Part 85
(Adrian's POV)
The morning arrived quiet and gold.
Mist hung over the hills, softening the outlines of the world. The first rays of sunlight slipped through the window of Moonlight Brew, catching on the rows of glass jars and the silver espresso machine.
Adrian unlocked the café door like always — a little hum under his breath, his mother already in the kitchen brewing tea.
Then he saw it.
Right by the door, half-hidden against the mat, was an envelope. White, crisp, untouched by dew.
He crouched down, picking it up gently. The weight inside told him what it was before he even looked.
A flower.
He pulled it out slowly — a single pressed sunflower, delicate, pale against his fingers.

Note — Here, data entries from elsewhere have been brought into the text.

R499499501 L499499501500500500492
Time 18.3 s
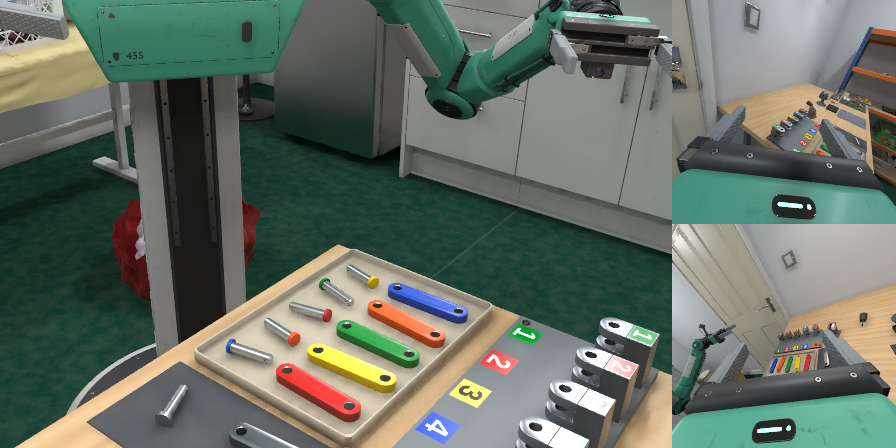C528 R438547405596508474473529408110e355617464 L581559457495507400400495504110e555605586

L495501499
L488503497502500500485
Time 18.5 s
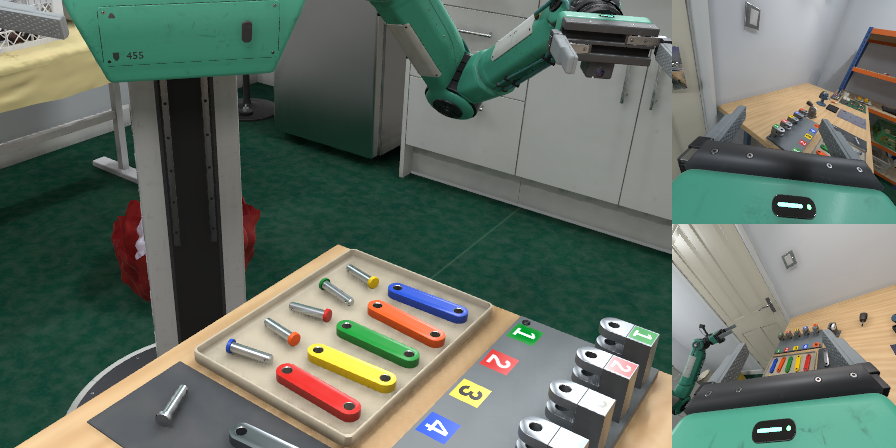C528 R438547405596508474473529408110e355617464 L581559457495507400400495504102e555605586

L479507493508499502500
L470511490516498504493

For a long moment, he just stared at it.
Not shocked. Not trembling. Just still.
He remembered the handwriting on that first note months ago — "Even sunflowers grow in the dark." He remembered the fear that used to come with it: the sleepless nights, the constant second-guessing, the ache of being watched.

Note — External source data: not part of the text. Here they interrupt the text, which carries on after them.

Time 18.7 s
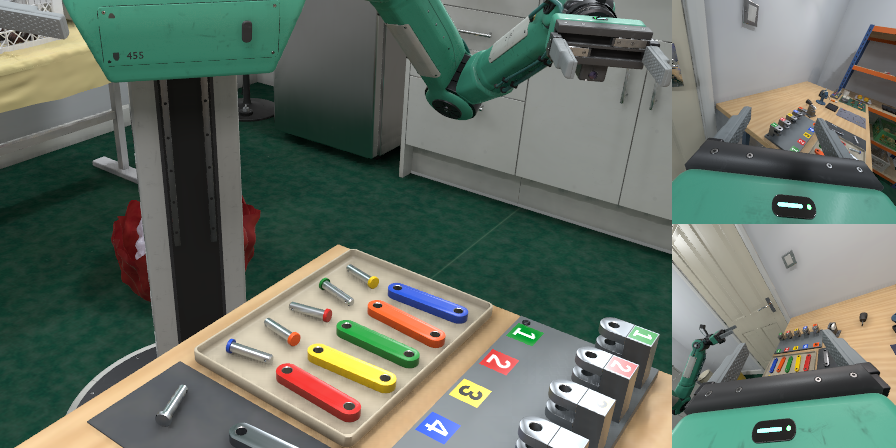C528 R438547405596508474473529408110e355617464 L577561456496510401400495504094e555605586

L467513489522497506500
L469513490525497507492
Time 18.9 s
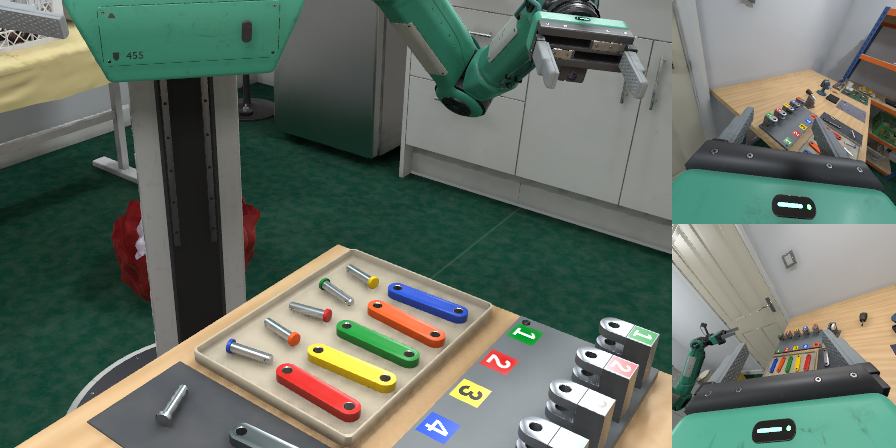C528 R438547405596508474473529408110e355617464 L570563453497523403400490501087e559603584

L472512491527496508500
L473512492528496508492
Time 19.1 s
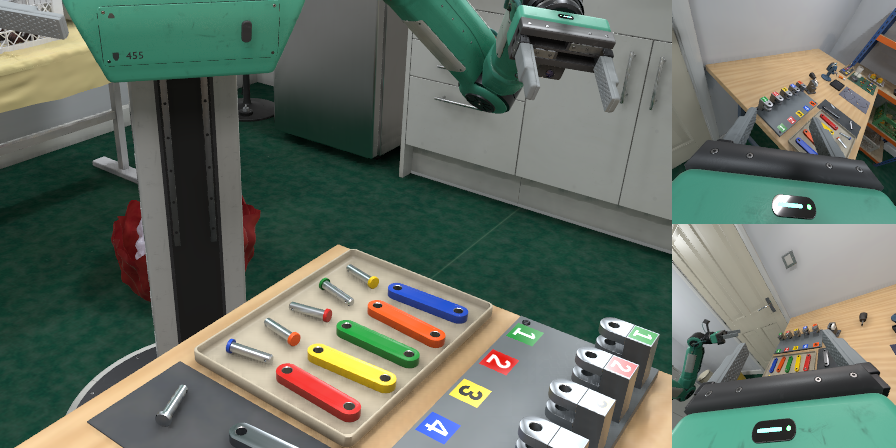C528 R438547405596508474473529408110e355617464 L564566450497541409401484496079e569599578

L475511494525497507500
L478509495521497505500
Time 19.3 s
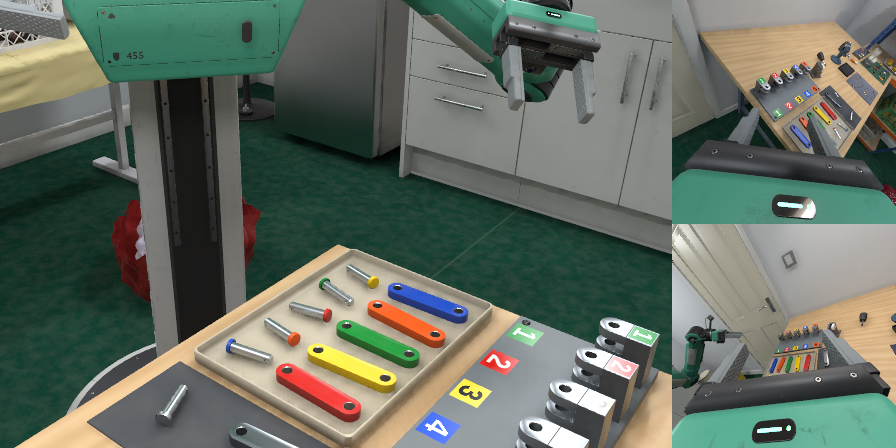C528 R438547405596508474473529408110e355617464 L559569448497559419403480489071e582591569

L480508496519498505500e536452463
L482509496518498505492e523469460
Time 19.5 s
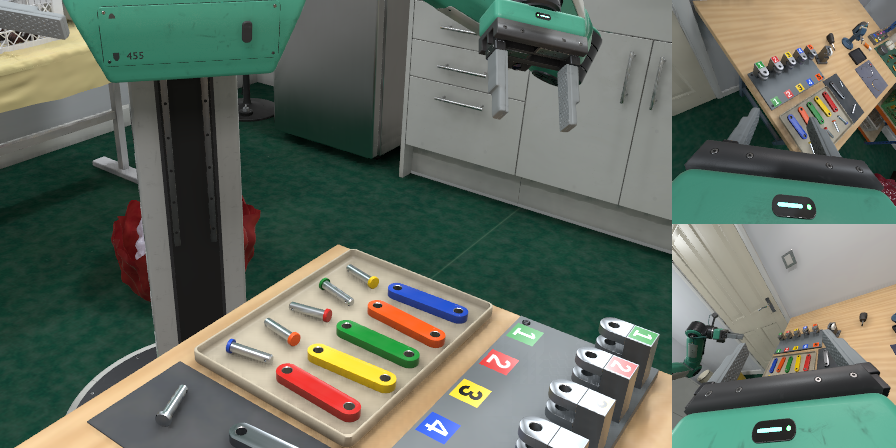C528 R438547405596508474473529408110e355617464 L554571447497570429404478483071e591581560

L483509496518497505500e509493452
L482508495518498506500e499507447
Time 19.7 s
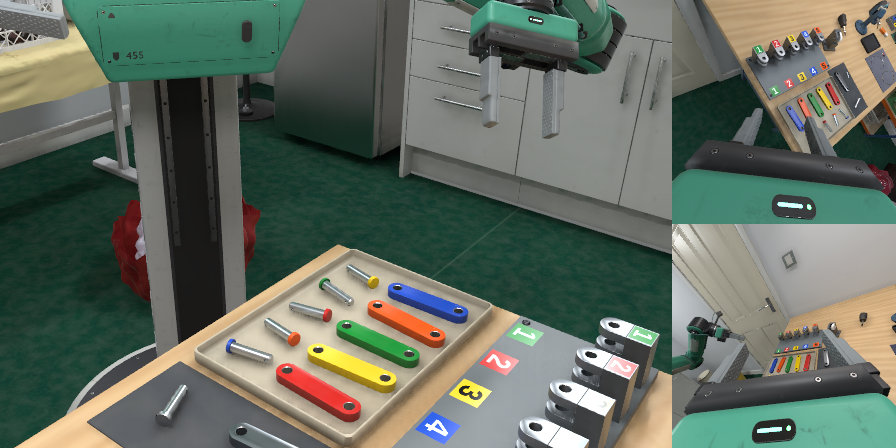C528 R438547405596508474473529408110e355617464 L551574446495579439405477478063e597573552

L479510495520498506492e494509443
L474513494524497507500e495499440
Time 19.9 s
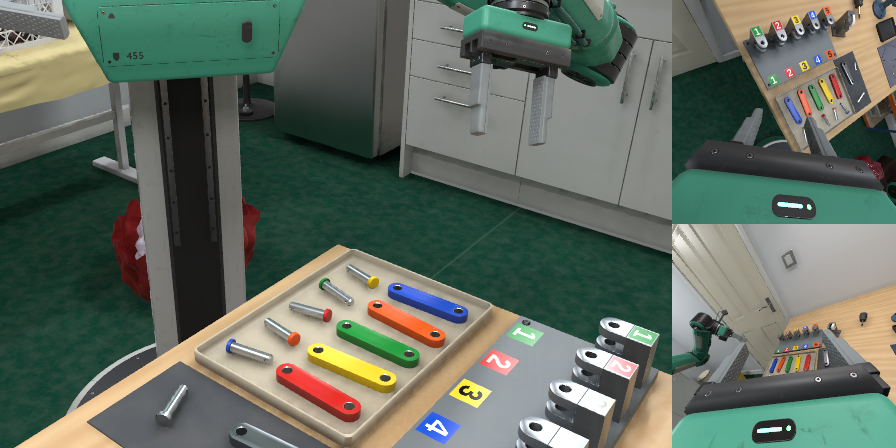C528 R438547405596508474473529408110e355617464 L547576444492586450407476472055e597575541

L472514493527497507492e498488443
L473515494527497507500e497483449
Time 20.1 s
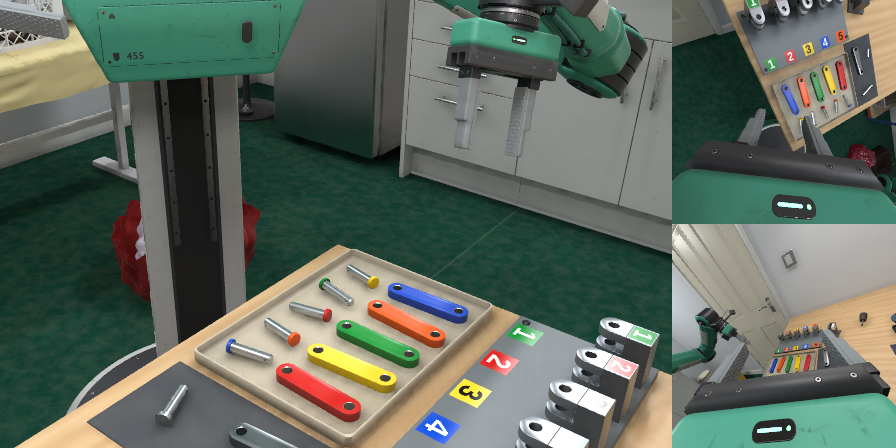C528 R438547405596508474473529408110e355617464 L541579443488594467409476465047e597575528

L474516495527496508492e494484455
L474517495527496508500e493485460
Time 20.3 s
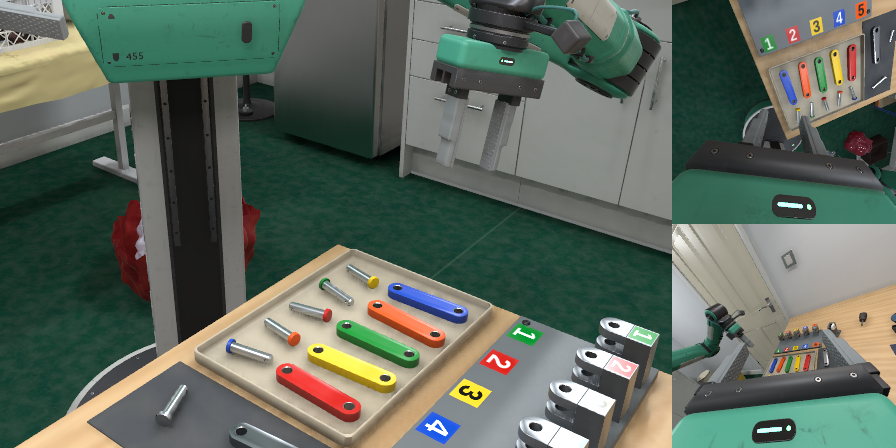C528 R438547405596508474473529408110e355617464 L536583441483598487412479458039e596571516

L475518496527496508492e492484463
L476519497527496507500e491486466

But this morning… there was none of that.
He sighed softly, almost sadly, and placed the flower on the counter.
"Another one?" his mother called from the back, teasing. "Your fans don't quit, do they?"

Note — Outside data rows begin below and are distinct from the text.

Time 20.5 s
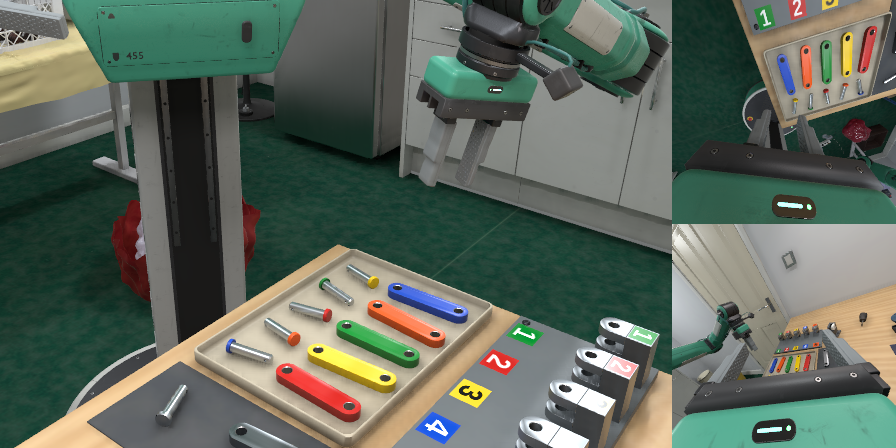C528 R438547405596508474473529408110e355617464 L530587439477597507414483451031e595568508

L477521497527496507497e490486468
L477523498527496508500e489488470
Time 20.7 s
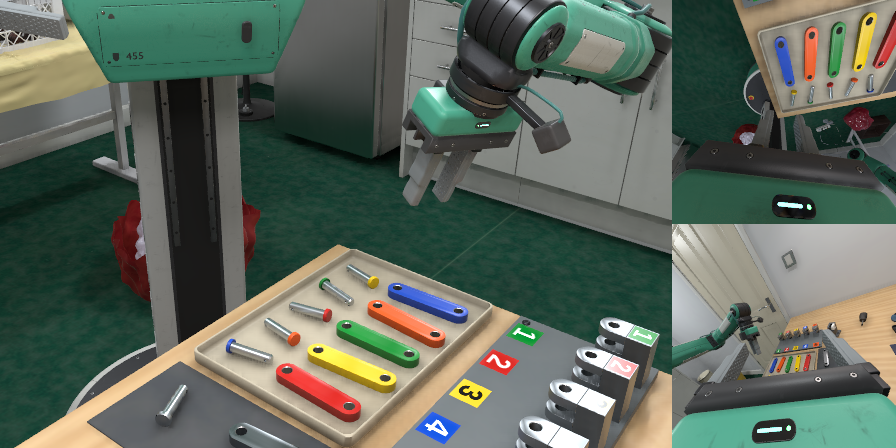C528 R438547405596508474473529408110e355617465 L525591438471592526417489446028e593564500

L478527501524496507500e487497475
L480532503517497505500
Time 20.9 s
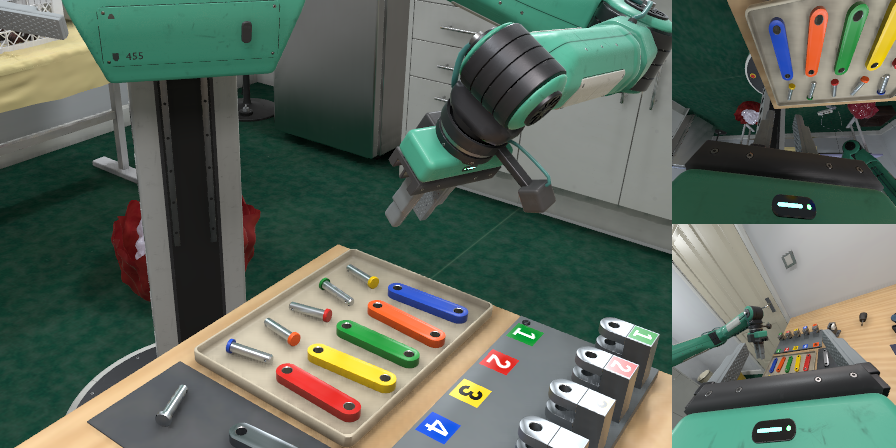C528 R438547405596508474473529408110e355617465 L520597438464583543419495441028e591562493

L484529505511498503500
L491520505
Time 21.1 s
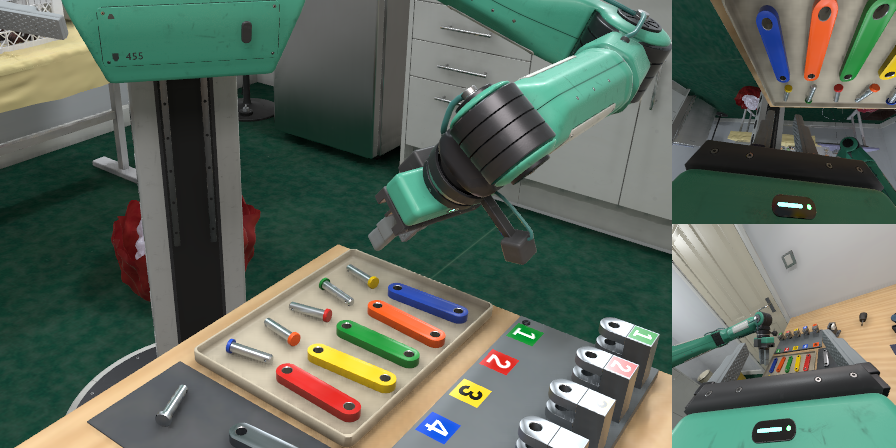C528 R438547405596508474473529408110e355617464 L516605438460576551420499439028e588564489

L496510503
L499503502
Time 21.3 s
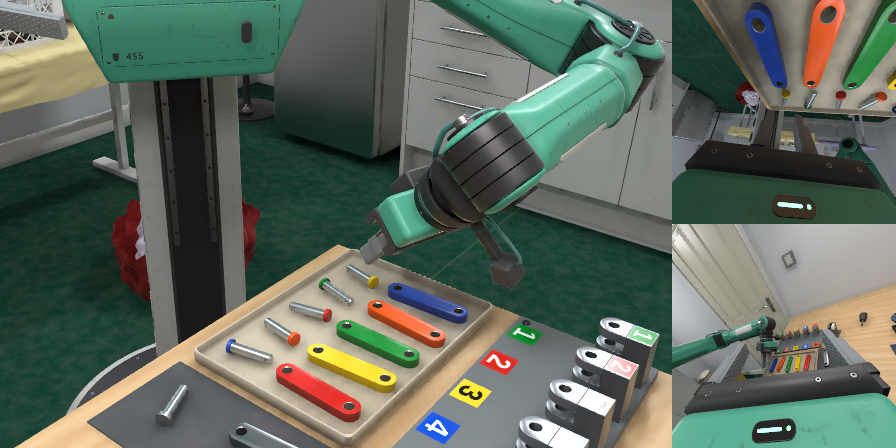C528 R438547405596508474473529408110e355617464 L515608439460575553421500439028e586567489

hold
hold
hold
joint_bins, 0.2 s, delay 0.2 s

Adrian smiled faintly. "No… they never really do."
But there was no bitterness in his voice — only quiet acceptance.
He looked out the window, at the mist curling around the trees, the sunlight cutting through. Whoever left that flower wanted him to feel small again, haunted again — but he didn't.
Not anymore.
Because now he had something solid — the clatter of cups, his mother's laughter, the warmth of coffee and sunlight and human faces that weren't looking for perfection, just presence.
He tucked the flower into an old recipe book behind the counter — not as a trophy, but as a reminder.
Not everything left behind needed to be chased.
Not every shadow needed to be feared.
And as the first customers of the day walked in, Adrian smiled, took their orders, and went back to his rhythm — calm, grounded, free.
Across the road, through the misty windshield of her car, Alex watched.
Her knuckles whitened around the steering wheel as she saw him smile — smile — holding the flower she had left like it was nothing more than a note from an admirer.
No trembling. No confusion. No fear.
He was supposed to feel her.
He was supposed to remember that she could reach him, that no matter how far he ran, her presence would always find him.
But he looked… unbothered.
That calmness — that quiet defiance — burned hotter in her than jealousy ever had.
She whispered, voice trembling with fury,
"You think you're safe, Adrian? You think you can just… live without me?"
Her pulse thudded in her throat as she started the car, eyes never leaving the café.
"Fine," she hissed. "If you won't feel my love—"
The words caught, her expression twisting into something sharper, darker.
"Then you'll feel what comes next."
And with that, she pulled away from the curb, the sound of her tires swallowed by the morning fog.
Inside the café, Adrian laughed softly at something his mother said, completely unaware of the storm he had just woken in her.